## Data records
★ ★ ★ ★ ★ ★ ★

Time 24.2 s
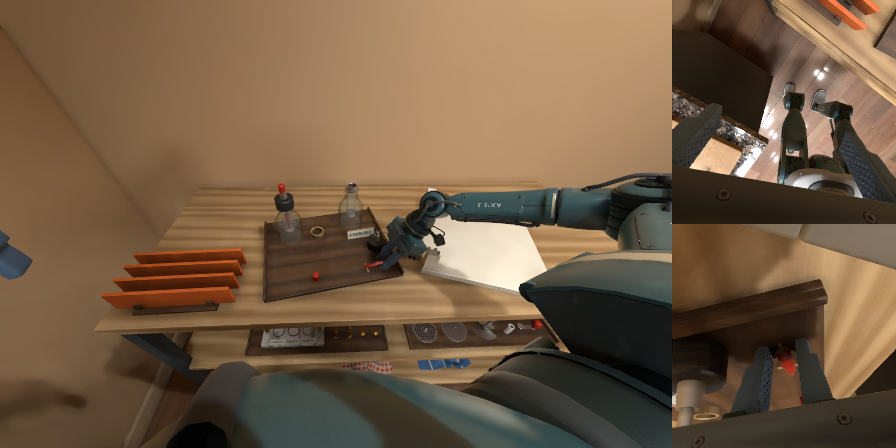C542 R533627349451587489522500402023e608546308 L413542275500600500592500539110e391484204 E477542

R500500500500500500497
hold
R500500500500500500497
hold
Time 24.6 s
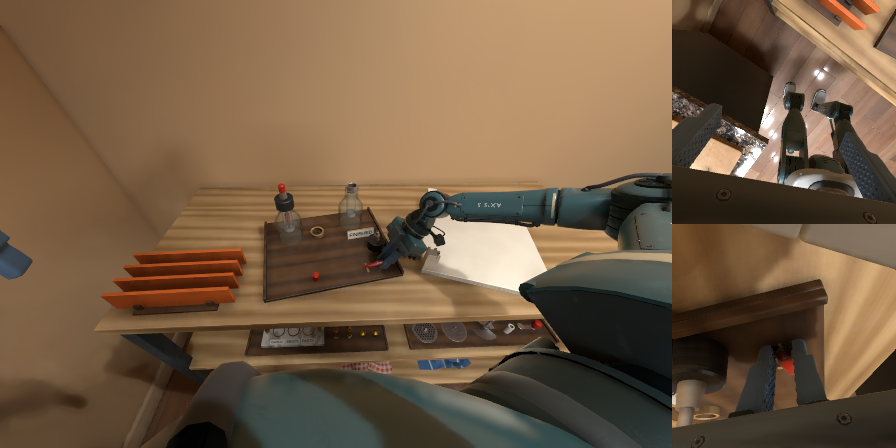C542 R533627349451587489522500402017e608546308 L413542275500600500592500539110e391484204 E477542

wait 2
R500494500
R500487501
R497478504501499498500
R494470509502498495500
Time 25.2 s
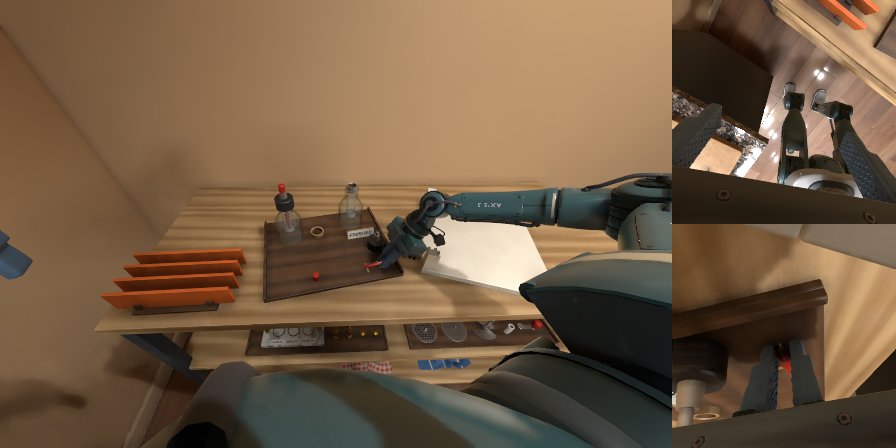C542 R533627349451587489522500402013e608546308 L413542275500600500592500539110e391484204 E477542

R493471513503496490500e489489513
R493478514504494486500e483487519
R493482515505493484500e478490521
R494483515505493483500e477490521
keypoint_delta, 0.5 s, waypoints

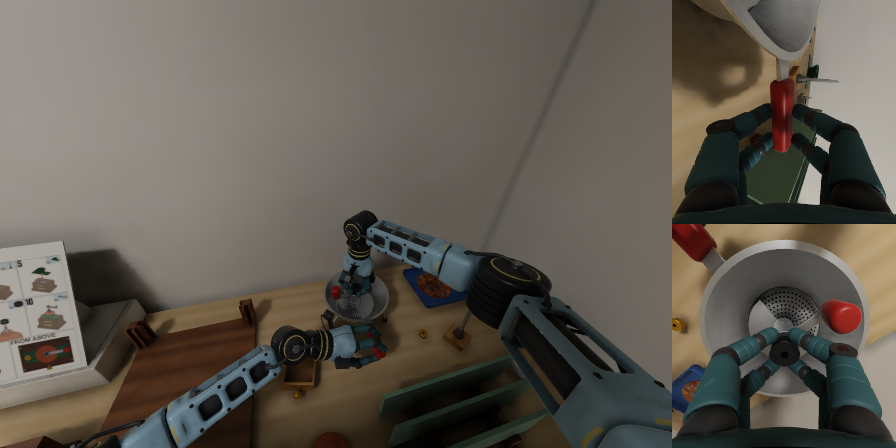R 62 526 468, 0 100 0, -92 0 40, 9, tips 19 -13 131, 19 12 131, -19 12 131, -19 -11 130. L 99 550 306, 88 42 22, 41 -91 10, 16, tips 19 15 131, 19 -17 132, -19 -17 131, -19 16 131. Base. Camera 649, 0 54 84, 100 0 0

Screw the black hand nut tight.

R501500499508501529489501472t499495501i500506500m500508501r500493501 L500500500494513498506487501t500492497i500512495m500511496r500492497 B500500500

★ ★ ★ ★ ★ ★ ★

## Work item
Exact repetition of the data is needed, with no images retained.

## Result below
Time 24.2 s
C542 R533627349451587489522500402023e608546308 L413542275500600500592500539110e391484204 E477542

R500500500500500500497
hold
R500500500500500500497
hold
Time 24.6 s
C542 R533627349451587489522500402017e608546308 L413542275500600500592500539110e391484204 E477542

wait 2
R500494500
R500487501
R497478504501499498500
R494470509502498495500
Time 25.2 s
C542 R533627349451587489522500402013e608546308 L413542275500600500592500539110e391484204 E477542

R493471513503496490500e489489513
R493478514504494486500e483487519
R493482515505493484500e478490521
R494483515505493483500e477490521
keypoint_delta, 0.5 s, waypoints

R 62 526 468, 0 100 0, -92 0 40, 9, tips 19 -13 131, 19 12 131, -19 12 131, -19 -11 130. L 99 550 306, 88 42 22, 41 -91 10, 16, tips 19 15 131, 19 -17 132, -19 -17 131, -19 16 131. Base. Camera 649, 0 54 84, 100 0 0

Screw the black hand nut tight.

R501500499508501529489501472t499495501i500506500m500508501r500493501 L500500500494513498506487501t500492497i500512495m500511496r500492497 B500500500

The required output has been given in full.